Optics for spins

Magnons, or spin waves, are the magnetic counterpart of electromagnetic radiation. Such waves describe propagating disturbances in the local magnetization of ferromagnetic materials. While there are many similarities with their electromagnetic counterparts, spin waves exhibit a set of properties, starting from a much smaller wavelength with respect to electromagnetic waves (at the same frequency) that make them of extreme interest for novel computing applications. In particular, their smaller wavelength is very promising for fostering a further miniaturization of computing devices.

Similarly to electromagnetic waves, magnons require a way to generate them (i.e. a magnonic “antenna”), a medium to propagate in, a way to manipulate them (i.e. perform “optical” operations such as focusing, interference, etc.), and a way to detect them.
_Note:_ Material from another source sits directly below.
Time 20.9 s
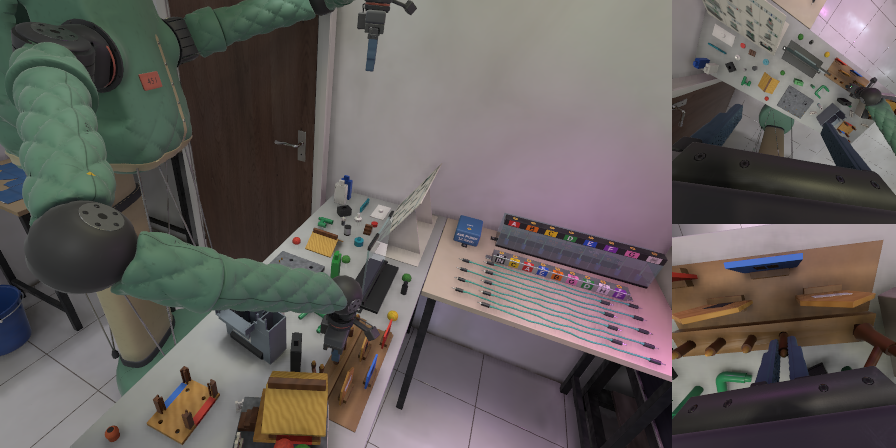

Given the nature of spin waves, all of these processes are extremely complex.

In the work described in this highlight, now published as the front cover article in the March 5^th issue of Advanced Materials, a collaboration between Italian (Politecnico di Milano, CNR-IOM, and the University of Perugia), American (New York University), and Swiss (Swiss Light Source) institutes has been able to demonstrate a first prototype of a novel type of spin-wave generators, dubbed magnonic nanoantennas. Through these nanoantennas, it is possible not only to generate the propagating spin waves, but also to control their shape and propagation, e.g. through the generation of radial or planar wavefronts. Moreover, the shape of these nanoantennas can be modified in-situ by the application of external magnetic fields to focus the generated wavefronts, providing a versatility otherwise impossible to attain with the standard nanopatterned spin wave generators. Furthermore, by using multiple nanoantennas simultaneously, the researchers were able to generate on-demand interference patterns, which open the way for analog computing applications.

The nanoantennas were fabricated using a technique, called TAM-SPL, developed at the Politecnico di Milano in collaboration with Riedo’s group (New York University), which allows for the manipulation of the magnetic properties of a thin ferromagnetic film by modulating its interaction (exchange bias) with an antiferromagnetic material grown on top of it.

The visualization of the spin wave generation, propagation, and manipulation was made possible by the unique possibilities offered by the scanning transmission X-ray microscope installed at the PolLux beamline of the Swiss Light Source. The researchers employed an imaging technique called pump-probe imaging, which the PolLux endstation of the Swiss Light Source specializes in, to generate videos of the spin-wave dynamics where each successive frame is separated by a few hundred ps.

With these results, a new methodology for the generation and manipulation of magnons was demonstrated, and a new milestone in the road towards the development of magnonic nano-processors has been crossed.